Tuesday night a large portion of our country sat in disbelief, shock. Wednesday night a large portion of our country fumed in anger. And now on Thursday, I see an enormous portion of our country even more divided than they were on Monday. Relationships that made it all the way through the particularly vicious election cycle are crumbling. Respectable people resorting to name-calling. Hurting people being dismissed, innocent people being accused and attacked. The numbers don’t lie: our country is deeply divided. The arguments, words, fights, even violence that have erupted in the wake of our election are a more painful illustration of it.

But what few are realizing in their zeal to defend their vote is that either way we would be having these arguments.
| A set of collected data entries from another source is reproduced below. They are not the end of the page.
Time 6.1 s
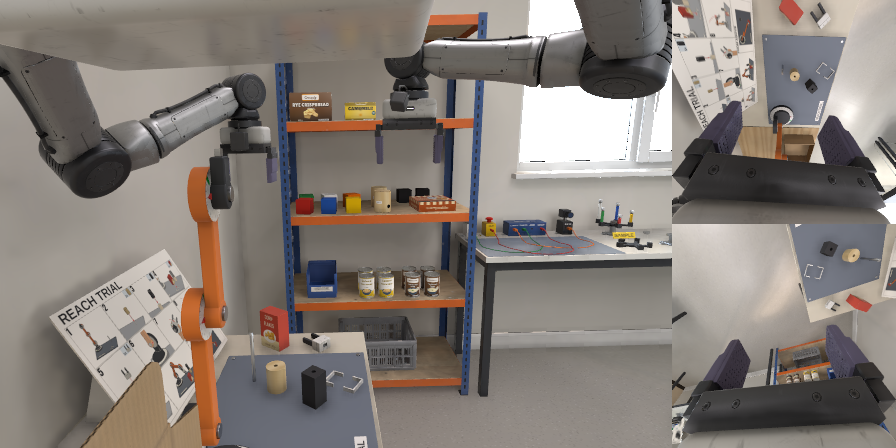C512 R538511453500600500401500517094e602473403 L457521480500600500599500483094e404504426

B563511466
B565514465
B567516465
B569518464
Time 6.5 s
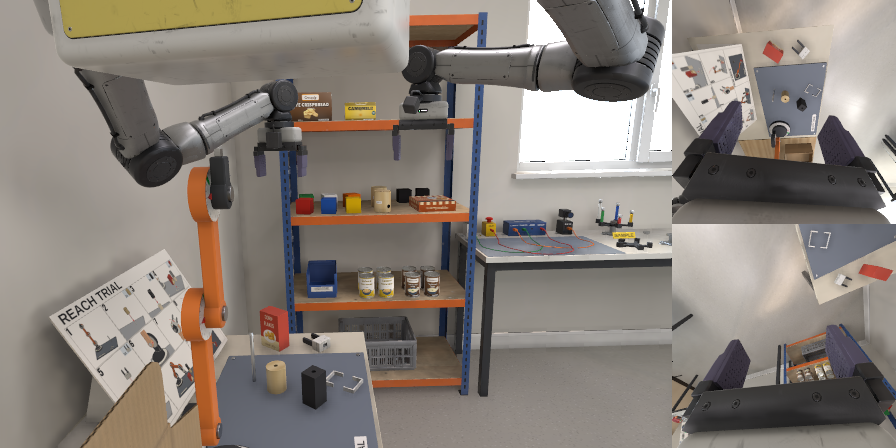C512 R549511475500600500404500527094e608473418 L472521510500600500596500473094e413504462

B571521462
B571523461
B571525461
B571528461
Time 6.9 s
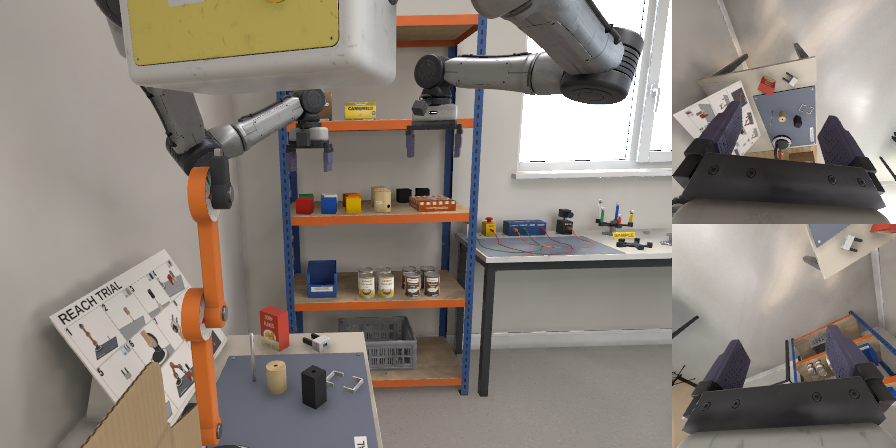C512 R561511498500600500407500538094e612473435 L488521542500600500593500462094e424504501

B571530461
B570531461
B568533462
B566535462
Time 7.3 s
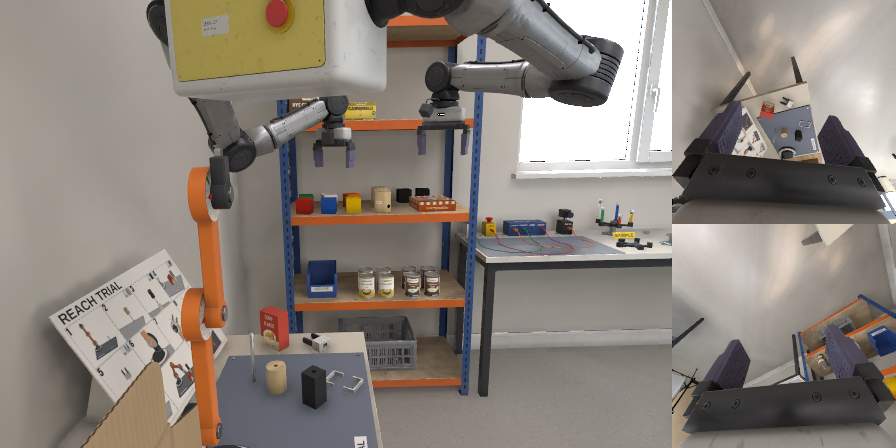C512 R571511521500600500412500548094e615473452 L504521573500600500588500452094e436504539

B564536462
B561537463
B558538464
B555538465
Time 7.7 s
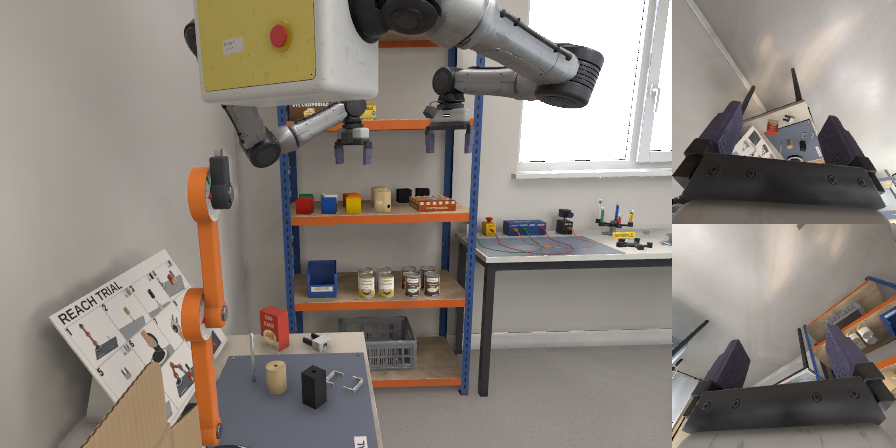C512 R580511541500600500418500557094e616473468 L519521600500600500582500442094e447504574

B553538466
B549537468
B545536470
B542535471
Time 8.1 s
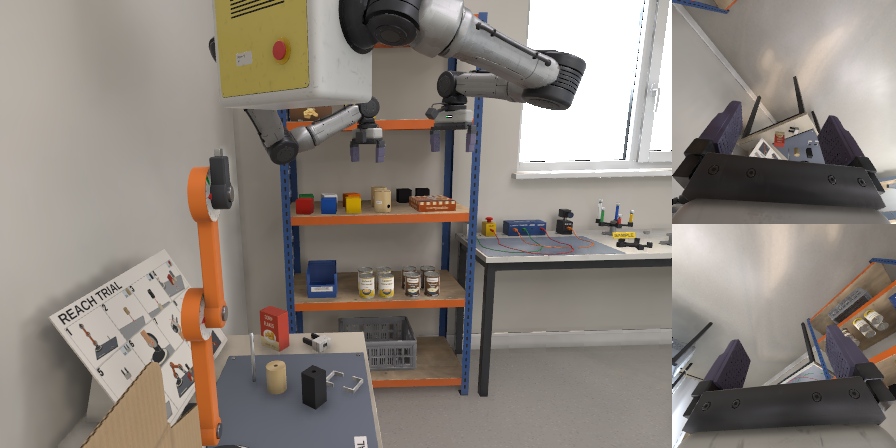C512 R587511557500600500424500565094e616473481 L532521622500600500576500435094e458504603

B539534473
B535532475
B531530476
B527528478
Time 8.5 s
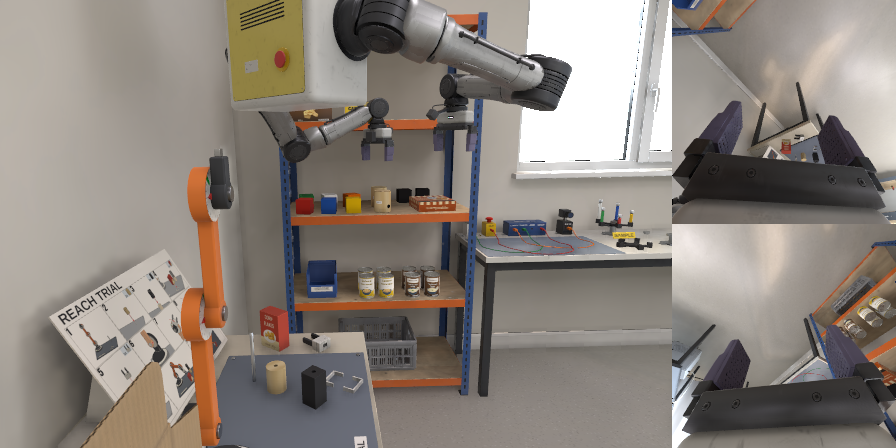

No matter which candidate won, our country was not going to be healed by the declaration of one person’s name.

Racism has been alive in our country for centuries. Sexism has been a problem always. In my white suburban bubble I was able to believe that racism really wasn’t around anymore, but after 8 years with a black president, countless terrorist attacks, and to be honest, a lifetime of living in a border state, I’ve had to admit something ugly: racism is very much alive. As a woman, well, I’ll tell you that I never doubted gender inequality and misogyny.

Racism and sexism do not happen overnight. Ableism does not happen overnight. Phobias and hatred are not formed overnight. And they are not cured overnight. No matter whose name was announced as our next president, these things were not going to disappear. One leader does not make those kinds of changes. WE DO.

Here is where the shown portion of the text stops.